天明7(1787)年には『古今狂歌袋』(画:北尾政演)と『画本虫撰』(画:喜多川歌麿)を蔦重は世に送り出しているが、やはり編纂は飯盛に依頼している。それだけ信頼していたのだろう。
狂歌絵本は、狂歌師・編者・画家・版元が一体となって制作された、いわば「江戸時代の総合芸術」とも言えるジャンルである。とりわけ『画本虫撰』(えほんむしえらみ)は、大きな話題を呼ぶこととなった。

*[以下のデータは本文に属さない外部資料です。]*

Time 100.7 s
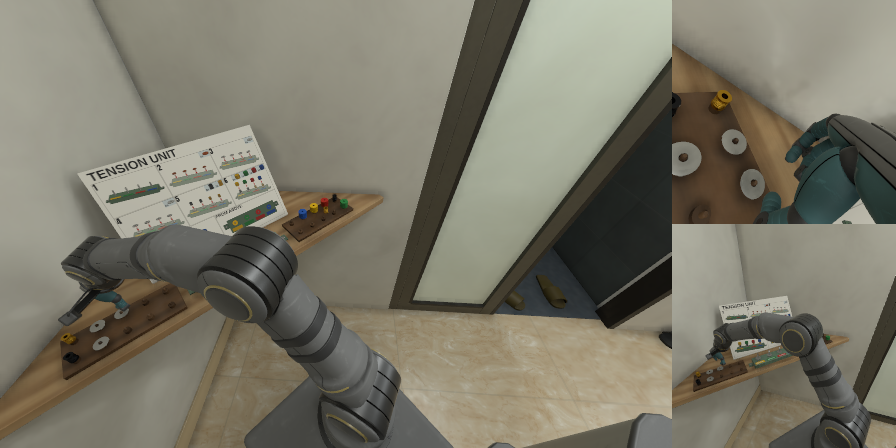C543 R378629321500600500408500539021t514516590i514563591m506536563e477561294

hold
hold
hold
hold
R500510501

この時期の蔦屋重三郎は、大田南畝、恋川春町、山東京伝、曲亭馬琴、北尾重政、鍬形蕙斎、喜多川歌麿、葛飾北斎、東洲斎写楽など多数の戯作者・浮世絵師の作品刊行に携わっており、宿屋飯盛もその中心人物の一人であった。
狂歌絵本の刊行によって狂歌師としての地位を不動のものにした、宿屋飯盛。天明末年には鹿都部真顔、銭屋金埒(ぜにやの きんらち)、頭光らとともに「狂歌四天王」と呼ばれた。なかでも飯盛と真顔はその作風の違いから、しのぎを削るライバル関係にあり、狂歌会を大いに盛り上げることになった。
蔦重の理解者でその墓に人間性を刻む
宿屋飯盛は、蔦重の人となりを最もよく知る人物の一人でもあった。蔦重の死後、蔦重の墓に「喜多川柯理墓碣銘」の撰文を行い、次のような碑文を残している。
「志気英邁にして、細節を修めず、人に接するに信を以てす」(為人志気英邁 不修細節 接人以信)
つまり「大きな志を持ち才知に優れて、度量の大きさから細かいことにこだわらず、人間関係では信義を尊重した人物」だと評した。
さらに飯盛は、出版人としての蔦重についても、次のように記した。
「其の巧思妙算、他人の能く及ぶところにあらざる也。ついに大賈と為る」(其巧思妙算 非他人所能及也 遂為一大賈)
発想力や先を見通す力においては、他人が到底及ぶものではなく、ついに事業が成功して、大商人となった――。飯盛は蔦重をそんなふうに絶賛している。